Софья села за стол к остывшему чайнику и задумалась. Глафира Гашева оставила после себя в избе теплинку.
«Это хорошо, что бригадирша зашла ко мне и поговорила в открытую по душам, — думала Софья. — Учиться советует. И в самом деле, не поступить ли в зооветеринарный или сельскохозяйственный техникум?»
И в то же время бригадирша затронула ее больное место, так прозрачно намекнув на связь с Трофимом. «Чего это она в душу мне лезет? Воспитывать принялась: как жить да с кем водиться. А есть ли у нее на это право? Каждый волен жить как хочет». Самолюбие взыграло в Софьиной голове. Но тут же она подумала: Гашева, пожалуй, права.
Похоронив мать, они недолго побыли в опустевшей квартире. Весь вечер Лиза приводила все в порядок в комнатах и на кухне после похорон и поминок. Она плакала тихонько, как бы украдкой, и почти не смотрела на мужа, будто его вовсе и не было. Степан Артемьевич, как мог, помогал ей и, понимая состояние Лизы, больше молчал. Работая в совхозе, он довольно редко бывал в городе, но всякий раз, приехав сюда по делам, непременно навещал Анну Павловну и ночевал у нее. Она была неизменно приветлива и добра, расспрашивала его о сельской жизни, о том, не очень ли трудно руководить хозяйством и хорошие ли там работники. Степан Артемьевич улавливал в этих вопросах и другое — она хотела выяснить, в каких условиях находится дочь и дружны ли молодые между собой.
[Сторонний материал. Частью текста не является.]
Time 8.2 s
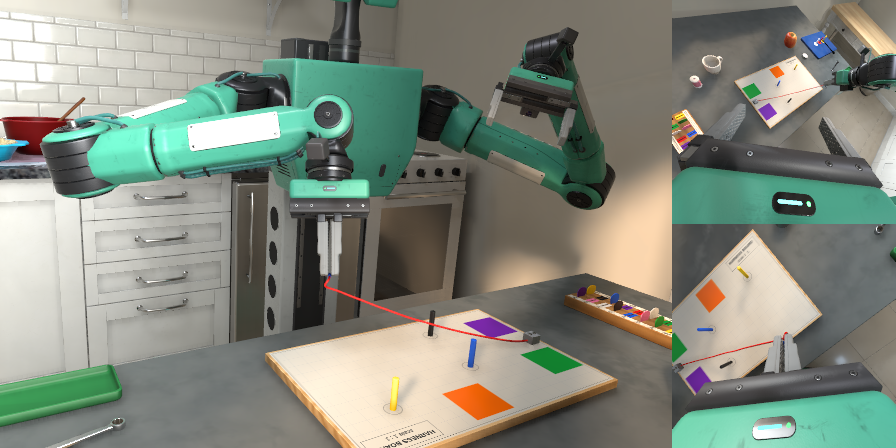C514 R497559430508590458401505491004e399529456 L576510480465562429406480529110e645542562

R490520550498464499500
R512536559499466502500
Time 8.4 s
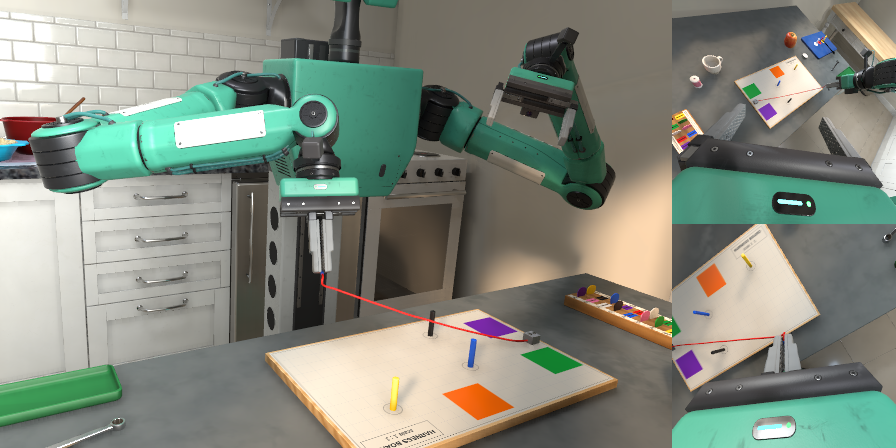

Убедившись, что у них все в порядке, Анна Павловна успокаивалась, гостеприимно угощала его ужином, стелила ему помягче и ставила у изголовья ночник, зная его привычку читать перед сном.
Она собиралась приехать в Борок, посмотреть, как они живут, но так и не собралась. Степан Артемьевич теперь упрекал себя в том, что все же мало заботился о теще, откладывал это «на потом». И вот это «потом» не состоялось.
Перед тем как уехать в Борок, Лиза села у стола, покрытого тканой гобеленовой скатертью с кистями, и сказала:
— Я здесь прописана. Квартиру сдавать в жэк не хотелось бы. Может, еще сюда придется вернуться… Не стану пока выписываться.
Степан Артемьевич не знал, что посоветовать в этом случае. Сказать, чтобы Лиза выписалась из квартиры и сдала ее, он не мог — боялся обидеть жену. Сам он о переезде в город не помышлял, он теперь окончательно влез в дела борковского совхоза. Подумав, что Лиза, находясь в расстроенных чувствах, не может вот так сразу расстаться с родным домом, он решил: «Ладно, подожду. Время покажет, как быть». И ответил уклончиво:
— Как знаешь, Лизок. Но не будем торопиться с этим.
— Мне так не хочется расставаться с домом, — продолжала Лиза. — Здесь я выросла, тут у меня все, что я имела в жизни. Кроме тебя, конечно…
— Я это понимаю. Ну что же, поедем? — мягко сказал он, проверив на кухне водопроводные краны и перекрыв газ.